The Media's Actions Had Consequences, and They Refuse to Own Them

At the Washington Post, Dave Weigel writes "This One Clinton Quote Shows Why Her Supporters Hate the Media," in which he deconstructs the process by which something Hillary Clinton said gets twisted into something detached from all meaning and reattached to existing sinister narratives about her.
In a riff on how to create jobs, Clinton made the fairly ordinary point that "if you don't have access to high-speed affordable broadband, which large parts of America do not," large employers will overlook your town. She continued:
If you drive around in some of the places that beat the heck out of me, you cannot get cell coverage for miles. And so, even in towns — so, the president was in Harrisburg. I was in Harrisburg during the campaign, and I met with people afterward. One of the things they said to me is that there are places in central Pennsylvania where we don't have access to affordable high-speed Internet.
Clearly, Clinton was expressing concern for people who are left without reliable cell phone and internet access in an age in which we have become dependent on these things.

But, as Weigel details, members of the political press selectively quoted it to make it appear as though Clinton was an out-of-touch elite complaining that she couldn't get cell service in places that didn't vote for her.


See how that works? And then other members of the press ran with that framing, and, soon, the established narrative was that Clinton was blaming lack of cell phone coverage for losing the election.

When what she had actually been doing was expressing compassion for people in those areas and amplifying their concerns.

This is emblematic of a pattern we saw over and over throughout the election.
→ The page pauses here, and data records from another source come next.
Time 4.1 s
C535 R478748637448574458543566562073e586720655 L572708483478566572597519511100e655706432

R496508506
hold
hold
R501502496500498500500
It is one example, but it is representative of countless iterations of this dynamic.

It is infuriating—and it is a heartbreaking illustration of how media plays a major role in denying people help they need.


I want to stress this point: The problem is not that many members of the political press hate Hillary Clinton. It's that they allowed that hatred to doom people across this nation.
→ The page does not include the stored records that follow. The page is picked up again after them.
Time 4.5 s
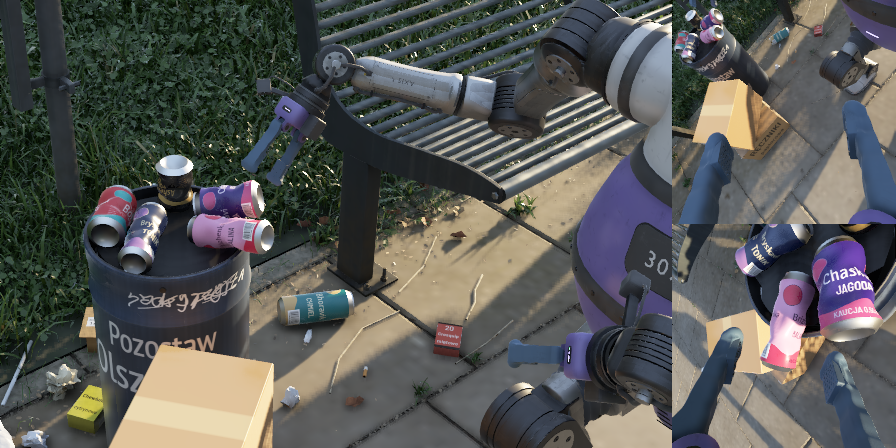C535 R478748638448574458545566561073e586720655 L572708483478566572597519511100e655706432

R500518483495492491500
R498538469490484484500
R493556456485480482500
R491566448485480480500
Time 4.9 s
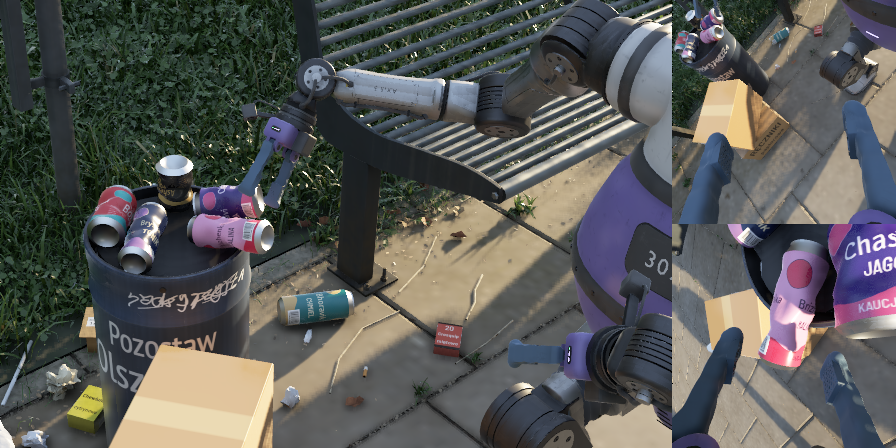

It's not great when members of the media who are tasked with accurately reporting on candidates observably hate one of the candidates. But the issue was not the hatred itself: It was people who hated her giving themselves permission to abandon any and all pretense of accuracy and fairness.

And then justifying it on the basis that she was "objectively unlikeable." (Unlike the entertaining Donald Trump, of course.)

One of the primary criticisms of Trump's presidency so far is that he continually prioritizes his own bigotry over what's best for the country. That is a good criticism. It deserves to be made over and over.

I have even seen some members of the political press effectively make that point.

And yet. Some of the same people who can make that point about Trump exhibit precisely the same prioritization of their own bigotry, their misogyny, over what's best for the country, when it comes to Hillary Clinton.

Perhaps it's no wonder that they had a preference for him. They are more like him than they would prefer to believe.